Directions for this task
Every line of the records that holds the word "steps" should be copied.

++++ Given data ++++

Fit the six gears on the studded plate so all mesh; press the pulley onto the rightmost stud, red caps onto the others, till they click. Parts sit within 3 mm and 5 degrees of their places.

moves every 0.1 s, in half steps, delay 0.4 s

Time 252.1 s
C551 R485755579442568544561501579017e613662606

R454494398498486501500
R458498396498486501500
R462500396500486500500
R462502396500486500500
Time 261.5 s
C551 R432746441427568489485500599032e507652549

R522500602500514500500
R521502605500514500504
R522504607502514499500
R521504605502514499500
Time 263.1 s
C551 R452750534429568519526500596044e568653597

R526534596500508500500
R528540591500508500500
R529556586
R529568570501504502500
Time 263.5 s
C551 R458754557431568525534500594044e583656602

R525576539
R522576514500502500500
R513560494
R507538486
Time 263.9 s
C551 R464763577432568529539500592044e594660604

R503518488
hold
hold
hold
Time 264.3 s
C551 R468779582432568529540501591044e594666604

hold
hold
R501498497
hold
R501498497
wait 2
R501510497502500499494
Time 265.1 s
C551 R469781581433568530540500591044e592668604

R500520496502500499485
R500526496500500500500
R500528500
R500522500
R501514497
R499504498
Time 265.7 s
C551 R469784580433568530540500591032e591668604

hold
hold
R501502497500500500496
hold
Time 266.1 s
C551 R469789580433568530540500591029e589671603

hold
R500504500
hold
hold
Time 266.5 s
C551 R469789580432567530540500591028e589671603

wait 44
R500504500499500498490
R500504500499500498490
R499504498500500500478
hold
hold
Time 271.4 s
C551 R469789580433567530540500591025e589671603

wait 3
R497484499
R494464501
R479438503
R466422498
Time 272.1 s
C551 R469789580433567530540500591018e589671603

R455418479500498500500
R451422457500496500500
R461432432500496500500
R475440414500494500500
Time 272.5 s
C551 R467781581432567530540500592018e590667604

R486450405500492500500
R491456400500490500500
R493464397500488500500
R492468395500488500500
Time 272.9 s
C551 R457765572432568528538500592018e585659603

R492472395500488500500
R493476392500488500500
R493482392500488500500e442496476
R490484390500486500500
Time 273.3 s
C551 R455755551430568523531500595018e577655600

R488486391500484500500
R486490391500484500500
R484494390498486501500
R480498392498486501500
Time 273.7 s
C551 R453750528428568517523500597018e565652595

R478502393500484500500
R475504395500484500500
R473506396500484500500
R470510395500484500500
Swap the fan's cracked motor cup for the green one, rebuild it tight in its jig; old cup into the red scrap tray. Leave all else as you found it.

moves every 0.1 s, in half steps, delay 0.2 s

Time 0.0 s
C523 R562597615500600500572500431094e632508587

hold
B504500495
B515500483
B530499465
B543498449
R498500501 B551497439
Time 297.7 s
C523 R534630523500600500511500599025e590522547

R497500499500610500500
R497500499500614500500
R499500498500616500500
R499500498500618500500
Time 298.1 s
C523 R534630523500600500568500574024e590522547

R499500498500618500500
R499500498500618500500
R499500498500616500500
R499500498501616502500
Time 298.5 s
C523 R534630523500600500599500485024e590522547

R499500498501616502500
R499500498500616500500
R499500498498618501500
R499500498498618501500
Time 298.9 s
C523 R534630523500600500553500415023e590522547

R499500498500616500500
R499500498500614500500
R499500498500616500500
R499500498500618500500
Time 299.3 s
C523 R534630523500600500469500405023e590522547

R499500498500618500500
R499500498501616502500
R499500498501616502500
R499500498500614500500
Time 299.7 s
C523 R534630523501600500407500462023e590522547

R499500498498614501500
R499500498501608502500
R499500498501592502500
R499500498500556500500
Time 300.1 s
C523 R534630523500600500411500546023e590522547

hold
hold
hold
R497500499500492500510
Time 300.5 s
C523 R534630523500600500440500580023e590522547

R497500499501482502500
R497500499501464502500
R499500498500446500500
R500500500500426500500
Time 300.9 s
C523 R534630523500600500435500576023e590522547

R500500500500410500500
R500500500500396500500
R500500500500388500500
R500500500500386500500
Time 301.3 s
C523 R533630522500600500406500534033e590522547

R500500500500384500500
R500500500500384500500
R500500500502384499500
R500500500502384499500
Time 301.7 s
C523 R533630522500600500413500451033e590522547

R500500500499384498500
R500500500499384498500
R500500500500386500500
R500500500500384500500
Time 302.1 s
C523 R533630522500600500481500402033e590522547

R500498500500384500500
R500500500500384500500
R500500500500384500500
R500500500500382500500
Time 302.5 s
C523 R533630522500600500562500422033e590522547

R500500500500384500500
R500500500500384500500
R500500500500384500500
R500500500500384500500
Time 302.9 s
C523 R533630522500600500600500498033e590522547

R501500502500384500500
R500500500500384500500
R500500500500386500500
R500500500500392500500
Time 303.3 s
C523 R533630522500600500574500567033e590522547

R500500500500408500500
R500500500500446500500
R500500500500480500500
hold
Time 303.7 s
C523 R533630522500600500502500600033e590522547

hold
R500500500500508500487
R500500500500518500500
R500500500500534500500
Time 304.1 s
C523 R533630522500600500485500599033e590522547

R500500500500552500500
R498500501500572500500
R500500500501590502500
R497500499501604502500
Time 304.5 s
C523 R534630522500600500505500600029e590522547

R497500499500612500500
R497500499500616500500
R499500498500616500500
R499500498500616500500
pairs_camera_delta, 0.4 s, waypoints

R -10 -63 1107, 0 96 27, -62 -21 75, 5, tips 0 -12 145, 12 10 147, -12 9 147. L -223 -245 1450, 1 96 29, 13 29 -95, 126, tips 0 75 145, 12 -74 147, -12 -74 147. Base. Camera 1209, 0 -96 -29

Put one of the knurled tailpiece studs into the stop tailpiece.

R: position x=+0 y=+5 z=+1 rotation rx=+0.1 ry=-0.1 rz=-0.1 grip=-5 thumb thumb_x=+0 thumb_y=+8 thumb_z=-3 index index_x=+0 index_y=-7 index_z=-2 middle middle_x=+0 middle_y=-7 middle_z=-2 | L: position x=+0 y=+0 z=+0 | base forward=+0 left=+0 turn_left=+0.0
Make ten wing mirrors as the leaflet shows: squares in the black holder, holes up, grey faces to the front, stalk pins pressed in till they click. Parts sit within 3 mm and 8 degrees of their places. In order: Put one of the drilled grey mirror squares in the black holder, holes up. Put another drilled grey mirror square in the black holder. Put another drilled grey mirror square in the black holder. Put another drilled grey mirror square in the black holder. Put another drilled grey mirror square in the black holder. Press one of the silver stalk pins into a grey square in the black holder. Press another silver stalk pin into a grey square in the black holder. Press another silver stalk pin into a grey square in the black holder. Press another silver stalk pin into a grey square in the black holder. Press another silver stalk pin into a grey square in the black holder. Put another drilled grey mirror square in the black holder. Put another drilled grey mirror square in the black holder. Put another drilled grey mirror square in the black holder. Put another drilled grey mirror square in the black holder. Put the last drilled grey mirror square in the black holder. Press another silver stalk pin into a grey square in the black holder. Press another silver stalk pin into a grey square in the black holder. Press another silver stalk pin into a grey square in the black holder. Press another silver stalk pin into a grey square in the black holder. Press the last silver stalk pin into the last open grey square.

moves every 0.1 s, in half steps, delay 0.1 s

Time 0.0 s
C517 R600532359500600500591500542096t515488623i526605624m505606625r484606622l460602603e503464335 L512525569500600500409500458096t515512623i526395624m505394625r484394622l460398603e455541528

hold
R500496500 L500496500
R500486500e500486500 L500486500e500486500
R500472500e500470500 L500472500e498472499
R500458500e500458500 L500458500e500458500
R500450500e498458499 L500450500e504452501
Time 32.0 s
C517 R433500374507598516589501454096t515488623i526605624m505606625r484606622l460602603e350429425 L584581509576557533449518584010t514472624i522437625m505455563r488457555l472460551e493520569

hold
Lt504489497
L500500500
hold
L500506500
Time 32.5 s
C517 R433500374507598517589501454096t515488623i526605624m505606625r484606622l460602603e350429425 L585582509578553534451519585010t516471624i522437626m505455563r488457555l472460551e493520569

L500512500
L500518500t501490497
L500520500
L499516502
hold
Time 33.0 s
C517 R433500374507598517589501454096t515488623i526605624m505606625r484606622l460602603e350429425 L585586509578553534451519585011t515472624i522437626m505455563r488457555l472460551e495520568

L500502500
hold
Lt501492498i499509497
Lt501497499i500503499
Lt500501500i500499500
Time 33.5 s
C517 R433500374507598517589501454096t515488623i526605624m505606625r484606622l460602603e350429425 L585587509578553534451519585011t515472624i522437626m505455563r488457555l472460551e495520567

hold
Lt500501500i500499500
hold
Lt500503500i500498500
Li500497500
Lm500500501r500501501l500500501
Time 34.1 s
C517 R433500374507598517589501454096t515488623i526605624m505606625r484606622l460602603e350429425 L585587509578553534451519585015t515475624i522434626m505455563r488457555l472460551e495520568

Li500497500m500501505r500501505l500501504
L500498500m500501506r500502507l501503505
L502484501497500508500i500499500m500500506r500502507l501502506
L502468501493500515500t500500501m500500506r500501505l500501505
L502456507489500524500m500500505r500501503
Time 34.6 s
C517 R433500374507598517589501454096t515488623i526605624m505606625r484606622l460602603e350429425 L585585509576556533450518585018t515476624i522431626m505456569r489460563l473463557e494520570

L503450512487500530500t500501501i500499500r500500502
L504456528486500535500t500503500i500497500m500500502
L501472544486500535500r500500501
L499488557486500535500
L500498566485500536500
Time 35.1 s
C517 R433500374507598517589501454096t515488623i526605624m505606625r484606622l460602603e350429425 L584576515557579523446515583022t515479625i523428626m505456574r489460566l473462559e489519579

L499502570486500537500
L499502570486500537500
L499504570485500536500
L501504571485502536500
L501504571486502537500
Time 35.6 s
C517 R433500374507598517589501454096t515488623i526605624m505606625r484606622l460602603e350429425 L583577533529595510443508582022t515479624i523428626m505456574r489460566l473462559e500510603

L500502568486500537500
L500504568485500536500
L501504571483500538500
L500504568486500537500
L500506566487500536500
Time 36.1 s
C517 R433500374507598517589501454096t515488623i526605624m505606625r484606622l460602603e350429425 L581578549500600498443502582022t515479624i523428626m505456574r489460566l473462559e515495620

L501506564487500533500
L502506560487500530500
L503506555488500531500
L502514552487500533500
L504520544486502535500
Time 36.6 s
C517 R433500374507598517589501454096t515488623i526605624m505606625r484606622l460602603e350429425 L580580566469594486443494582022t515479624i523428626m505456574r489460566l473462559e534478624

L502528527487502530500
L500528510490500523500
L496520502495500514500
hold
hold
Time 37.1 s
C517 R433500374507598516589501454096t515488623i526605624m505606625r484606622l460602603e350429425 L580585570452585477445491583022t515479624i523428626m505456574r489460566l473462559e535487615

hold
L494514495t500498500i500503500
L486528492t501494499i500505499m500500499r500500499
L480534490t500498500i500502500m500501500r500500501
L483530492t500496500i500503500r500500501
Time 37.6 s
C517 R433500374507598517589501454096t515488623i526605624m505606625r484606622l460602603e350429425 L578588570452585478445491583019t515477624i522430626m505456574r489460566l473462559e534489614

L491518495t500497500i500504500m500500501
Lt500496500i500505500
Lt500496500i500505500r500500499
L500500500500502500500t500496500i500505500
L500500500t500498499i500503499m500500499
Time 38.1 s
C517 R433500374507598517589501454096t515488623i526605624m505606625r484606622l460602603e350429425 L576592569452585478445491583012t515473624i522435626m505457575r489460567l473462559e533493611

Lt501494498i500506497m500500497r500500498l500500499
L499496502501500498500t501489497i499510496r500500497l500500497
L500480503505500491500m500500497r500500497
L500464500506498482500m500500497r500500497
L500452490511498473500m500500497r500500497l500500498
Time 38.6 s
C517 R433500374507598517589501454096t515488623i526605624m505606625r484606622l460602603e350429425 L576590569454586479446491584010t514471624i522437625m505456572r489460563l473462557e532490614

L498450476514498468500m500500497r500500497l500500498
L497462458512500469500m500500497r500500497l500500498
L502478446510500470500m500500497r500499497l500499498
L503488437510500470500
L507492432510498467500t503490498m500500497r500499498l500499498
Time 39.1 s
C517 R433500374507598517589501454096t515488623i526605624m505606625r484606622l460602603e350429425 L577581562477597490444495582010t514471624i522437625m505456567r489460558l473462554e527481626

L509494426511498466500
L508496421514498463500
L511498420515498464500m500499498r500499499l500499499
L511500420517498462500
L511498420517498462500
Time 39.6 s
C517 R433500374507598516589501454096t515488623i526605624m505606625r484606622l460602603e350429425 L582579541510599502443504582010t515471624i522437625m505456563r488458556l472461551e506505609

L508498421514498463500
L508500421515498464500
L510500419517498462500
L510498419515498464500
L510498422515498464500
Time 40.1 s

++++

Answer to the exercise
moves every 0.1 s, in half steps, delay 0.4 s
moves every 0.1 s, in half steps, delay 0.2 s
moves every 0.1 s, in half steps, delay 0.1 s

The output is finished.